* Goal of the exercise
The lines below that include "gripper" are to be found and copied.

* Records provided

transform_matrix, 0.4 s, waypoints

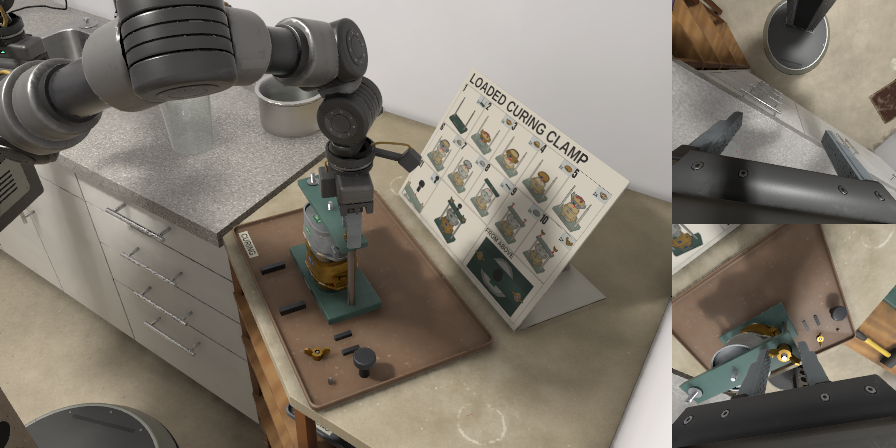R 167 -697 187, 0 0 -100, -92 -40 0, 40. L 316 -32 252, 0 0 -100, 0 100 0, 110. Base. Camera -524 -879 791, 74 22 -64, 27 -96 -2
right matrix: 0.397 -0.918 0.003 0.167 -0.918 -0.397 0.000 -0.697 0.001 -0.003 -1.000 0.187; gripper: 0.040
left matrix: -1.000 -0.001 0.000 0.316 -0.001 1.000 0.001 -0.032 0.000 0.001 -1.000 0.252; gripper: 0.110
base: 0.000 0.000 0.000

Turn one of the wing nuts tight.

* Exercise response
right matrix: 0.397 -0.918 0.003 0.167 -0.918 -0.397 0.000 -0.697 0.001 -0.003 -1.000 0.187; gripper: 0.040
left matrix: -1.000 -0.001 0.000 0.316 -0.001 1.000 0.001 -0.032 0.000 0.001 -1.000 0.252; gripper: 0.110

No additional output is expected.